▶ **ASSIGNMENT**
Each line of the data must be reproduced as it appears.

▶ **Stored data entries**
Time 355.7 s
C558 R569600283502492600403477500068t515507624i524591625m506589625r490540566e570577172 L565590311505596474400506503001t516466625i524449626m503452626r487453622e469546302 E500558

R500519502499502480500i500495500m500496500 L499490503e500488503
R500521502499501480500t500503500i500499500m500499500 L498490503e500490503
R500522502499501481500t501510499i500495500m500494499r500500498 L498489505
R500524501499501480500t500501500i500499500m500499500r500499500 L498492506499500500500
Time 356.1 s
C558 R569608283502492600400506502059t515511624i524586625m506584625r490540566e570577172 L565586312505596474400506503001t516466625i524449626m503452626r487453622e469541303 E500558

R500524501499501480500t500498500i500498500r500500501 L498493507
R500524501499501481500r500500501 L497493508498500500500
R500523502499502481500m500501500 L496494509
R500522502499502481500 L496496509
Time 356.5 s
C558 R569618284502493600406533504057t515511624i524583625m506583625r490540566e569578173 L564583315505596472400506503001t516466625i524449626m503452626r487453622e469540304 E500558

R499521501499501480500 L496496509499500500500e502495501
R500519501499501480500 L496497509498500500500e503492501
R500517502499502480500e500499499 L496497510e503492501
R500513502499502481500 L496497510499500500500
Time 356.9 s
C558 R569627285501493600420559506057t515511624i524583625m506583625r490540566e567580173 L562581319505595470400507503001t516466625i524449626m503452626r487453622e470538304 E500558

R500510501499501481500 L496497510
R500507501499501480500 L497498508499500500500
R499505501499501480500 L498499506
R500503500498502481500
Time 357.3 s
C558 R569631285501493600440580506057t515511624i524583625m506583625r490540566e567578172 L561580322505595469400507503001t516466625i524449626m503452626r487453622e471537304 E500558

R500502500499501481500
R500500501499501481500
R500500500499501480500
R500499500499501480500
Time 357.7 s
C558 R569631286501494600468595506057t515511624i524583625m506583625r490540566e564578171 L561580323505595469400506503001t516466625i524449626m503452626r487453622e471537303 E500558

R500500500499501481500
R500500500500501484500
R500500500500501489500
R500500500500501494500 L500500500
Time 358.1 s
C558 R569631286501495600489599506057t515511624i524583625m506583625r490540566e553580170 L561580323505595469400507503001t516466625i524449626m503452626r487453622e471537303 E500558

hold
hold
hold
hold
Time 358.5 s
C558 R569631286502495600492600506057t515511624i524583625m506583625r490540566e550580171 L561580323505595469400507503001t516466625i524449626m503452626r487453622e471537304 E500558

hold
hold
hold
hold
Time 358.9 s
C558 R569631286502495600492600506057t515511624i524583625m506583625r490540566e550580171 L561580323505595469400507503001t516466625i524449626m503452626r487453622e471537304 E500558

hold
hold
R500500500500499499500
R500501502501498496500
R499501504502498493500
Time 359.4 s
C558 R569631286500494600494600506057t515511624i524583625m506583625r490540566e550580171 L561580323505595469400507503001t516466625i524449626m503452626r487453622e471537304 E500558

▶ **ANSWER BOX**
Time 355.7 s
C558 R569600283502492600403477500068t515507624i524591625m506589625r490540566e570577172 L565590311505596474400506503001t516466625i524449626m503452626r487453622e469546302 E500558

R500519502499502480500i500495500m500496500 L499490503e500488503
R500521502499501480500t500503500i500499500m500499500 L498490503e500490503
R500522502499501481500t501510499i500495500m500494499r500500498 L498489505
R500524501499501480500t500501500i500499500m500499500r500499500 L498492506499500500500
Time 356.1 s
C558 R569608283502492600400506502059t515511624i524586625m506584625r490540566e570577172 L565586312505596474400506503001t516466625i524449626m503452626r487453622e469541303 E500558

R500524501499501480500t500498500i500498500r500500501 L498493507
R500524501499501481500r500500501 L497493508498500500500
R500523502499502481500m500501500 L496494509
R500522502499502481500 L496496509
Time 356.5 s
C558 R569618284502493600406533504057t515511624i524583625m506583625r490540566e569578173 L564583315505596472400506503001t516466625i524449626m503452626r487453622e469540304 E500558

R499521501499501480500 L496496509499500500500e502495501
R500519501499501480500 L496497509498500500500e503492501
R500517502499502480500e500499499 L496497510e503492501
R500513502499502481500 L496497510499500500500
Time 356.9 s
C558 R569627285501493600420559506057t515511624i524583625m506583625r490540566e567580173 L562581319505595470400507503001t516466625i524449626m503452626r487453622e470538304 E500558

R500510501499501481500 L496497510
R500507501499501480500 L497498508499500500500
R499505501499501480500 L498499506
R500503500498502481500
Time 357.3 s
C558 R569631285501493600440580506057t515511624i524583625m506583625r490540566e567578172 L561580322505595469400507503001t516466625i524449626m503452626r487453622e471537304 E500558

R500502500499501481500
R500500501499501481500
R500500500499501480500
R500499500499501480500
Time 357.7 s
C558 R569631286501494600468595506057t515511624i524583625m506583625r490540566e564578171 L561580323505595469400506503001t516466625i524449626m503452626r487453622e471537303 E500558

R500500500499501481500
R500500500500501484500
R500500500500501489500
R500500500500501494500 L500500500
Time 358.1 s
C558 R569631286501495600489599506057t515511624i524583625m506583625r490540566e553580170 L561580323505595469400507503001t516466625i524449626m503452626r487453622e471537303 E500558

hold
hold
hold
hold
Time 358.5 s
C558 R569631286502495600492600506057t515511624i524583625m506583625r490540566e550580171 L561580323505595469400507503001t516466625i524449626m503452626r487453622e471537304 E500558

hold
hold
hold
hold
Time 358.9 s
C558 R569631286502495600492600506057t515511624i524583625m506583625r490540566e550580171 L561580323505595469400507503001t516466625i524449626m503452626r487453622e471537304 E500558

hold
hold
R500500500500499499500
R500501502501498496500
R499501504502498493500
Time 359.4 s
C558 R569631286500494600494600506057t515511624i524583625m506583625r490540566e550580171 L561580323505595469400507503001t516466625i524449626m503452626r487453622e471537304 E500558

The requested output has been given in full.